Share

06. Hutang Bensin

“Wah, selamat ya Sus, Ratmin, kalian sudah menjadi orang tua, duh gemas banget lihatnya,” ucap Bu Retno bahagia.

“Terima kasih, Bu Retno,” jawabnya dengan tersenyum bahagia.

“Aku juga ngucapin selamat deh buat kalian, tetapi kok hidungnya pesek gitu dan kulitnya ... duh makanya Sus, kalau lagi hamil itu perawatan juga dong kasihan banget bayi kamu, bukan memperbaiki keturunan malah lebih parah lagi,” hina Siska tanpa koma.

“Iya, kamu juga Min, sebagai suami itu harus memanjakan istrinya seperti aku ini, masa kamu biarkan Susi nggak terawat banget, lihat bayimu saja aku malas gendong deh!” rutuknya sewot.

 

“Aduh, sudah deh Mbak, Mas, kalau kalian di sini hanya untuk berkomentar nggak jelas, lebih baik kalian pulang deh, aku mau menikmati menjadi Ibu dulu,” ucapnya tanpa melihat ke arah mereka.

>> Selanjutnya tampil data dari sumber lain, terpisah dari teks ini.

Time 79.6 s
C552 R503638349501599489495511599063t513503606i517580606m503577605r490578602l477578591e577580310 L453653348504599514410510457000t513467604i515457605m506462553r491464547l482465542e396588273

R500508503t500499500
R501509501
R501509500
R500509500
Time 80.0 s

“Kalian pulang saja sana, tuh lihat kasihan istrimu sudah seharian di luar,” sahut Bu Retno yang geram juga melihat tingkah laku sepasang suami istri itu.

“Ya sudah, kami pulang dulu nggak betah juga lama-lama di tempat seperti ini, oh ya Min, kamu bayar sekarang atau kamu ngutang nih?”

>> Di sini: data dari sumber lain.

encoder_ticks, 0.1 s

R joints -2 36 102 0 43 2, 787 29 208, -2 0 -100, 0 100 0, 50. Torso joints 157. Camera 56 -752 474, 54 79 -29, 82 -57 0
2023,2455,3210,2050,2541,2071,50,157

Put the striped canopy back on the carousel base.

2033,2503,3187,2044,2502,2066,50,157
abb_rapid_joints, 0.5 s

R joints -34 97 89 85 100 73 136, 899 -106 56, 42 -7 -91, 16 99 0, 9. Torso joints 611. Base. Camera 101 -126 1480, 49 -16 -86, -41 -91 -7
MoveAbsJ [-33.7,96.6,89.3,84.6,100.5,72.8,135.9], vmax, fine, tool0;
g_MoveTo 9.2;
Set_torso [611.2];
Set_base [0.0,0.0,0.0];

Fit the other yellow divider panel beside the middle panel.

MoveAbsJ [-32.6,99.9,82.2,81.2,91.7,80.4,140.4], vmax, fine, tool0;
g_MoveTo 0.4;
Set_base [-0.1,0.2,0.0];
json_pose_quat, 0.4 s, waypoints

“Maksudnya ngutang apa nih, Mas, perasaan kami nggak pernah meminjam uang sama sampean?”

“Lah, piye toh, itu yang tadi bawa istri kamu kan pakai mobilku, berarti jatuhnya nyewa dong dan bensinnya memang gratis,  buang air kecil saja bayar kok apa lagi nyewa mobil!”

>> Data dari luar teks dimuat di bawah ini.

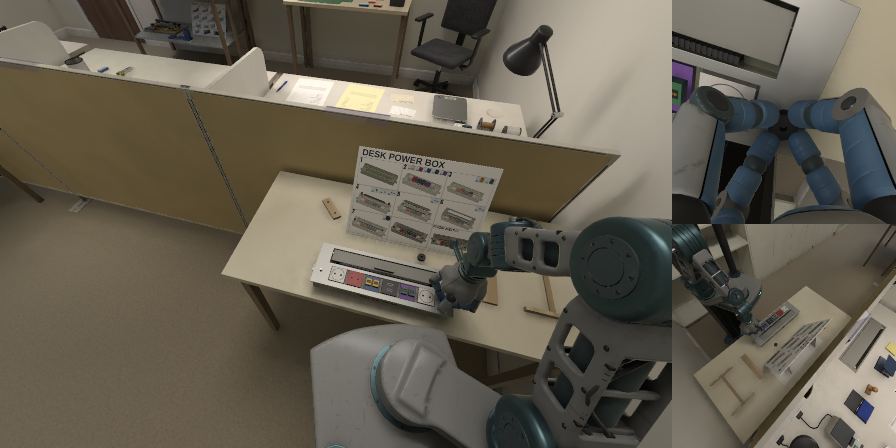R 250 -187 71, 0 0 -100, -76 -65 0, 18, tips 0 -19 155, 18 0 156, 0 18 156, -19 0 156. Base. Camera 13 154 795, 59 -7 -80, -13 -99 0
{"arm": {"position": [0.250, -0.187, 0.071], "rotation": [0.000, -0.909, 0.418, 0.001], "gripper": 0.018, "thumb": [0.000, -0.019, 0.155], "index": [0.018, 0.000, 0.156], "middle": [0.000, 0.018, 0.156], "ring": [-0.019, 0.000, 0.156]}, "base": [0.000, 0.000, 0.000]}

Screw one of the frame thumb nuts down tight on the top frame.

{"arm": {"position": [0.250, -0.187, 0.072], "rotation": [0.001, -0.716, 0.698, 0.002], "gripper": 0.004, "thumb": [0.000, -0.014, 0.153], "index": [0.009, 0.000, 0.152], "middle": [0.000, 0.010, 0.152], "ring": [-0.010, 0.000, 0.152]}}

“Memang berapa harus saya bayar Mas?” tanyanya sedikit emosi.

“Sebenarnya uang itu tidak bersaudara, tetapi karena kamu adalah saudara kembarku cukup bayar Rp. 250.000 deh, bagaimana ada nggak uangnya?”

“Mas, jarak dari rumah kami ke rumah bidan dekat, Mas kok mahal banget sih?”

“Itu sudah murah loh, Min, masa kamu terlalu kere sih, uang segitu nggak punya?” hinanya kembali dengan berkacak pinggang.

 

“Aduh, Mas Ratman ini perhitungan banget jadi orang, ya sudah kalau begitu anggap saja sedekah sama orang seperti kita, pahalanya besar loh Mas, katanya Mas Ratman itu adalah orang dermawan di kampung ini, malu dong sampai minta-minta sama saudaranya yang miskin ini,” bela Susi mulai geram dengan tingkah laku saudara iparnya itu.

“Ya elah Sus, namanya utang di mana-mana harus bayar dong, bukannya sebelum kita meninggal tidak baik meninggalkan hutang kepada keluarga, kasihan nantinya merasa terbebani gitu lah,” sahutnya dengan percaya diri.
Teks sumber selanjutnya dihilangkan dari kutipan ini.